According to federal guidance circulated among hunting education groups and shared with Fox News Digital, the Department of Education determined that, under the Bipartisan Safer Communities Act (BSCA) passed last year, school hunting and archery classes are precluded from receiving federal funding. The interpretation could impact millions of American children enrolled in such programs.

“It’s a negative for children. As a former educator of 30-plus years, I was always trying to find a way to engage students,” Tommy Floyd, the president of the National Archery in the Schools Program, told Fox News Digital in an interview. “In many communities, it’s a shooting sport, and the skills from shooting sports, that help young people grow to be responsible adults. They also benefit from relationships with role models.”

Thomas Catenacci, “Biden admin withholding key funding for schools with hunting, archery programs,” Fox News, July 28, 2023.

Records of the Senate and House votes are shown here. Fifteen Senate Republicans and Fourteen House Republicans voted for the bill.
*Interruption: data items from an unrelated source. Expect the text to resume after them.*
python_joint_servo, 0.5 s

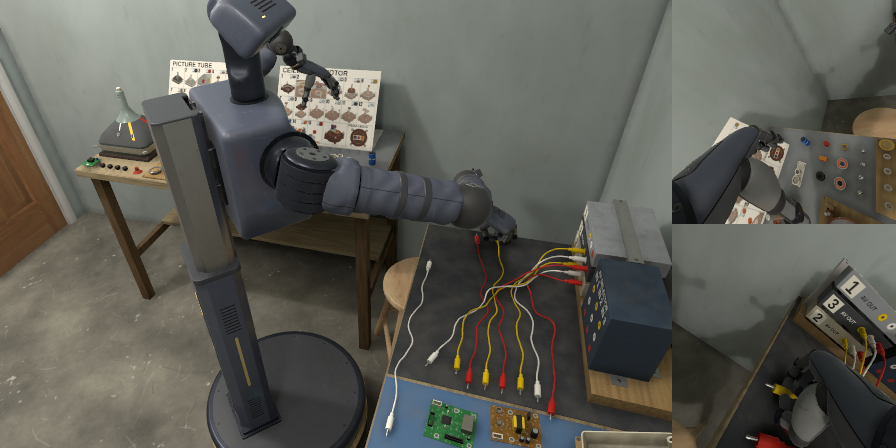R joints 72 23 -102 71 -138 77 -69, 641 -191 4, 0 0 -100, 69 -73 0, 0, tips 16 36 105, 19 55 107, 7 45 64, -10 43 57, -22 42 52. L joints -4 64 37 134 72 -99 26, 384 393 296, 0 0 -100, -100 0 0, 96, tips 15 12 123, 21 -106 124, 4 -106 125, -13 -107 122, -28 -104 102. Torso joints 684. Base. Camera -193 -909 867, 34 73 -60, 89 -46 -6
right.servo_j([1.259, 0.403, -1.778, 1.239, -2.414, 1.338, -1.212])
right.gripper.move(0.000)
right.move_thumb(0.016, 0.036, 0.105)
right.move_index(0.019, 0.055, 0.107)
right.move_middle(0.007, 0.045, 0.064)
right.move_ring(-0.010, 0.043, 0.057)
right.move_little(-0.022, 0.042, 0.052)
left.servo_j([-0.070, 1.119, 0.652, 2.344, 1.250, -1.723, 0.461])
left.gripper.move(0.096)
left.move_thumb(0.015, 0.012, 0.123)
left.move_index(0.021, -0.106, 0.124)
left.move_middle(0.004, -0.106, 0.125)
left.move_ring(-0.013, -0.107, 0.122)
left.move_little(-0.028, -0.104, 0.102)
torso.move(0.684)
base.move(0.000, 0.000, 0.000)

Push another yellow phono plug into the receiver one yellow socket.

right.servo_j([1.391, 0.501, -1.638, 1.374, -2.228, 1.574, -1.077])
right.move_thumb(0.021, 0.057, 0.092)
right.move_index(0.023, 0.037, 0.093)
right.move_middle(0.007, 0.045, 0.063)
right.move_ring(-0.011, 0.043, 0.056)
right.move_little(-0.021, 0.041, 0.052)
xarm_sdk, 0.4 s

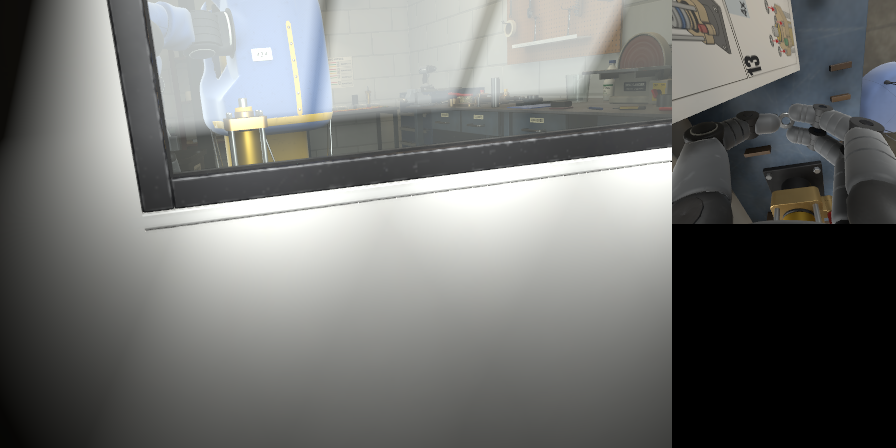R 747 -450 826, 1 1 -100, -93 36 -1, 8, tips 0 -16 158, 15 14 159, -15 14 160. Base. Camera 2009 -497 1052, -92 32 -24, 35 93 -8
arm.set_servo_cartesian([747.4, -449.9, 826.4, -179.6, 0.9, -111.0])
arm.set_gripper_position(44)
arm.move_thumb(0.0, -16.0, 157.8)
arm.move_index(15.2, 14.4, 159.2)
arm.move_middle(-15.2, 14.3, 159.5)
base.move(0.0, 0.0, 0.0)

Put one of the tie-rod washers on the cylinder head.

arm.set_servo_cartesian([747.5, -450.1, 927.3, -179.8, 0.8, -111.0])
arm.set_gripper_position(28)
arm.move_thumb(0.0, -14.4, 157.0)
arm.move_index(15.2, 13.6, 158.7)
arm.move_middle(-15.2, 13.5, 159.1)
The Senate Republicans who voted for this include Blunt (R-MO), Burr (R-NC), Capito (R-WV), Cassidy (R-LA), Collins (R-ME), Cornyn (R-TX), Ernst (R-IA), Graham (R-SC), McConnell (R-KY), Murkowski (R-AK), Portman (R-OH), Romney (R-UT), Tillis (R-NC), Toomey (R-PA), and Young (R-IN). Democrats from states with lots of hunters also voted for the legislation: Tester (D-MT) third highest state in terms of percent of the population with hunters, King (I-ME) comes from Maine that ranks fifth, Manchin (D-WV) from West Virginia that ranks ninth, and Baldwin (D-WI) from Wisconsin that ranks eleventh. Montana schools get 12% of their funding from the Federal government, Maine 6.7%, West Virginia 11.6%, and Wisconsin 6.9%. These are substantial amounts of money that will make it difficult for schools to consider these classes.